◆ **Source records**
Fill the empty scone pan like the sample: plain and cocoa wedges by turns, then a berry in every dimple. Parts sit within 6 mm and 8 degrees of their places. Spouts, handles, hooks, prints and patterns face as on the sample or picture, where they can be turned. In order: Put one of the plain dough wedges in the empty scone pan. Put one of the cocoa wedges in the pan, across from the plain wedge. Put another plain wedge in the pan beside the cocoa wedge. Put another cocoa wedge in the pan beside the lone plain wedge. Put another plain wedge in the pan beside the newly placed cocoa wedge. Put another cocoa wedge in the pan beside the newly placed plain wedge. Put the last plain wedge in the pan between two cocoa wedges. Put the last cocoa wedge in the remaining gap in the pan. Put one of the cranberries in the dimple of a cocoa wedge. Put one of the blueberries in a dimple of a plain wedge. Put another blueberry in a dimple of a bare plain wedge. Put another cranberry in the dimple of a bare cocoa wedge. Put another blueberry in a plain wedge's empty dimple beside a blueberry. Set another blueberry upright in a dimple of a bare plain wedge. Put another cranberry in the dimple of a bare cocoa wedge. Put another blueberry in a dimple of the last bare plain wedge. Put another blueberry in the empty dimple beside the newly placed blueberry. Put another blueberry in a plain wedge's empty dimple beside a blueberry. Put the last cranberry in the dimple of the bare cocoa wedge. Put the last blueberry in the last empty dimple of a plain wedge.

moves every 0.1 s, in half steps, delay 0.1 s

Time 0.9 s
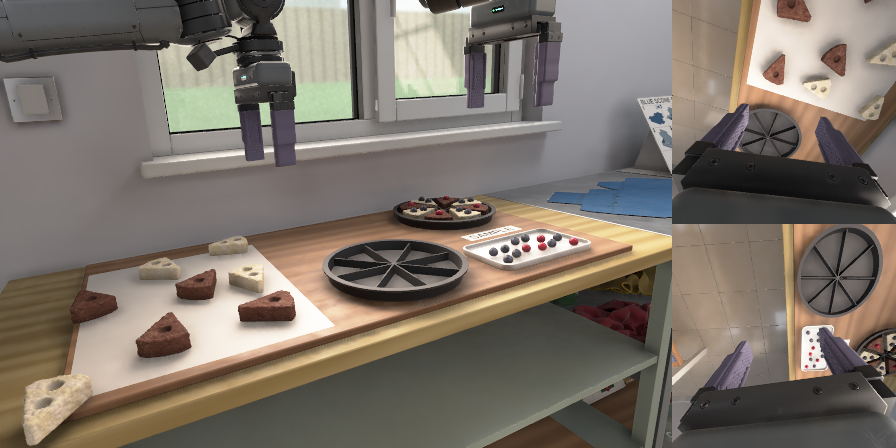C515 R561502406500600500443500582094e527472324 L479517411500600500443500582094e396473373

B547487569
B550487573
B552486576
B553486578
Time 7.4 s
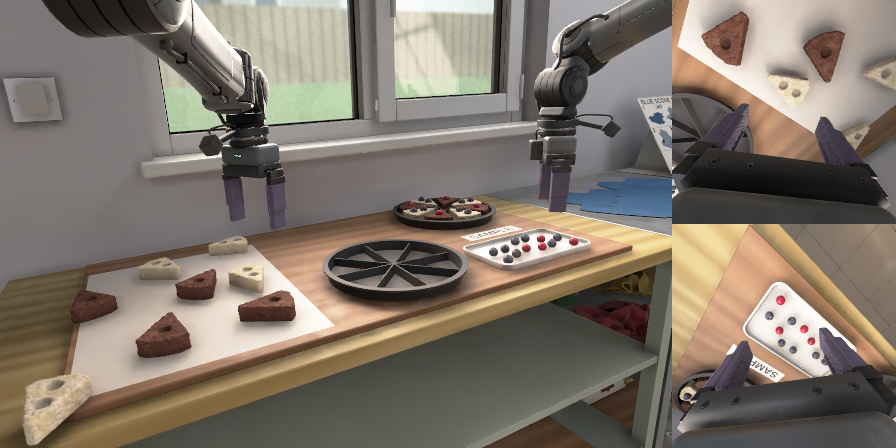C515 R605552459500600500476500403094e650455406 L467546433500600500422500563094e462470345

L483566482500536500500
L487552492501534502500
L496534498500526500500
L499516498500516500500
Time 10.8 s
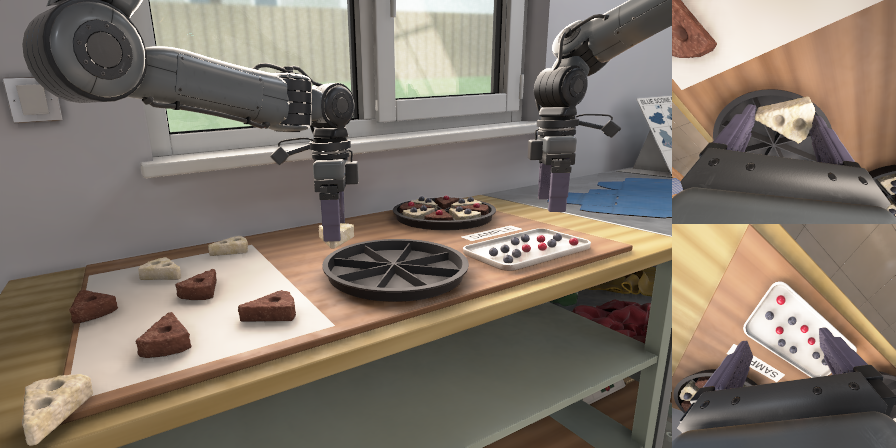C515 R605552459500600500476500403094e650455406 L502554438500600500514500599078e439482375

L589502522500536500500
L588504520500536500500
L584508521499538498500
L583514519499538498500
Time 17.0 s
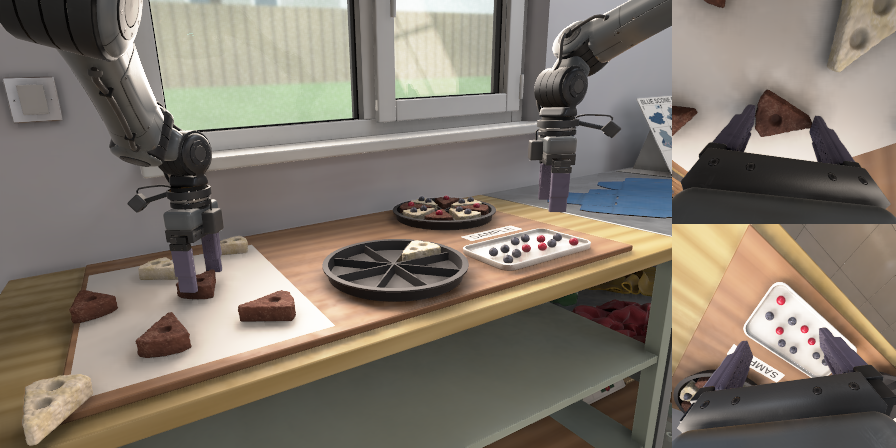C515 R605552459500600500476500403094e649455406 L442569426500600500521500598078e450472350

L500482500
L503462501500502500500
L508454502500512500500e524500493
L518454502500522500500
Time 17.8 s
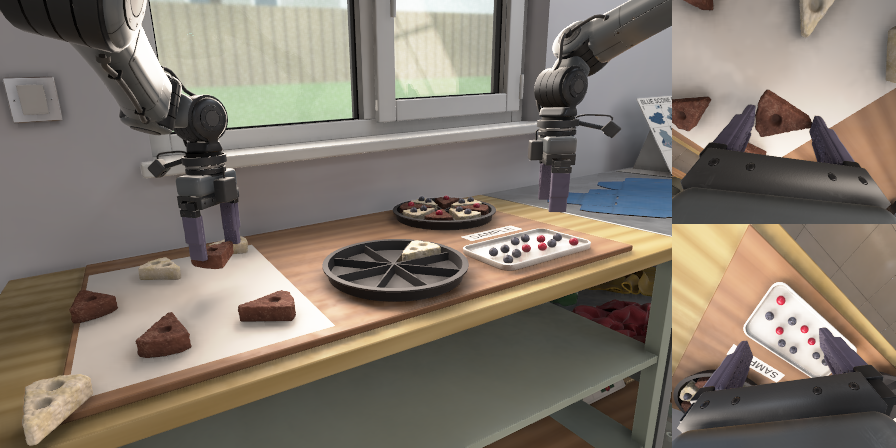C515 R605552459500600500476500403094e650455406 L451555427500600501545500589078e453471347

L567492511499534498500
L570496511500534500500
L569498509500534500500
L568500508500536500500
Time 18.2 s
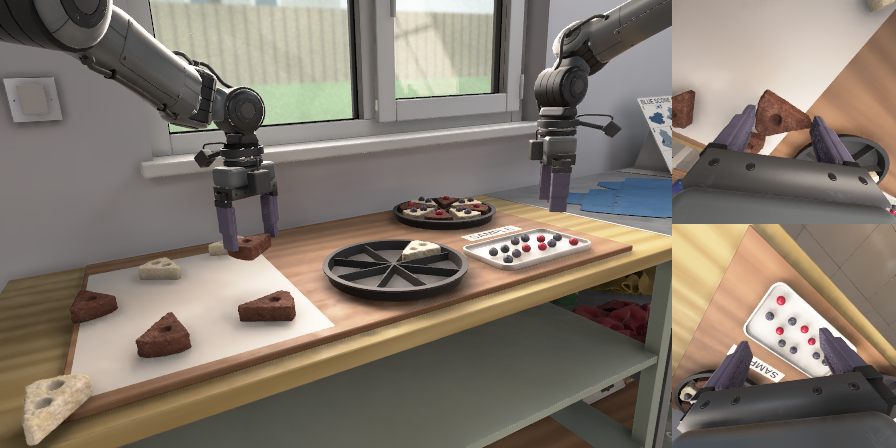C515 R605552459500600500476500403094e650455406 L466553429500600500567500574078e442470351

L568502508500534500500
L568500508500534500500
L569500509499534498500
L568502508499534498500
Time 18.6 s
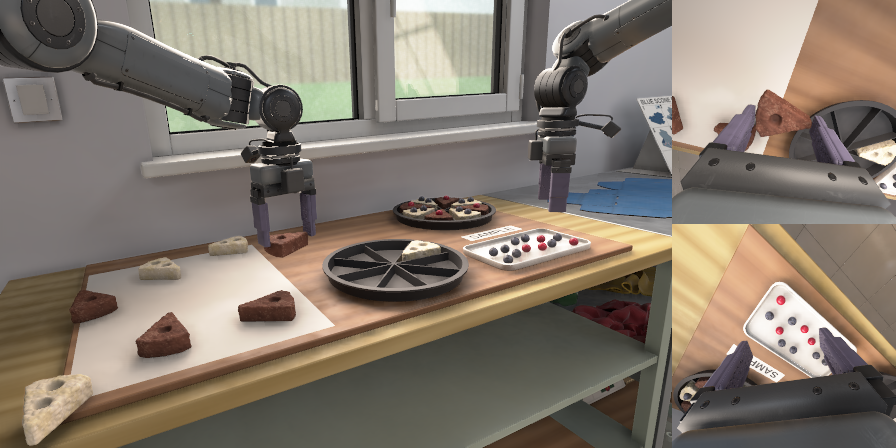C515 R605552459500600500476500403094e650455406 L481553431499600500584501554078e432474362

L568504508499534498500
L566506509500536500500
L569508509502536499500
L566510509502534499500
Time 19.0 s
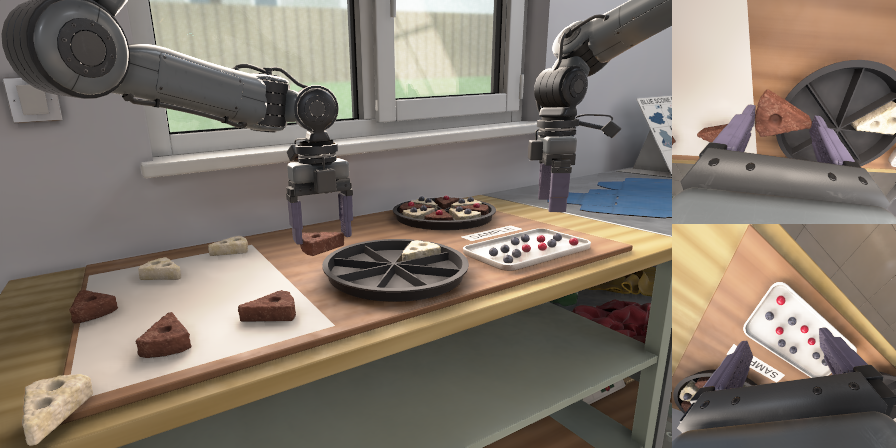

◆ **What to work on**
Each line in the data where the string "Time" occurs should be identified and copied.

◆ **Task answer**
Time 0.9 s
Time 7.4 s
Time 10.8 s
Time 17.0 s
Time 17.8 s
Time 18.2 s
Time 18.6 s
Time 19.0 s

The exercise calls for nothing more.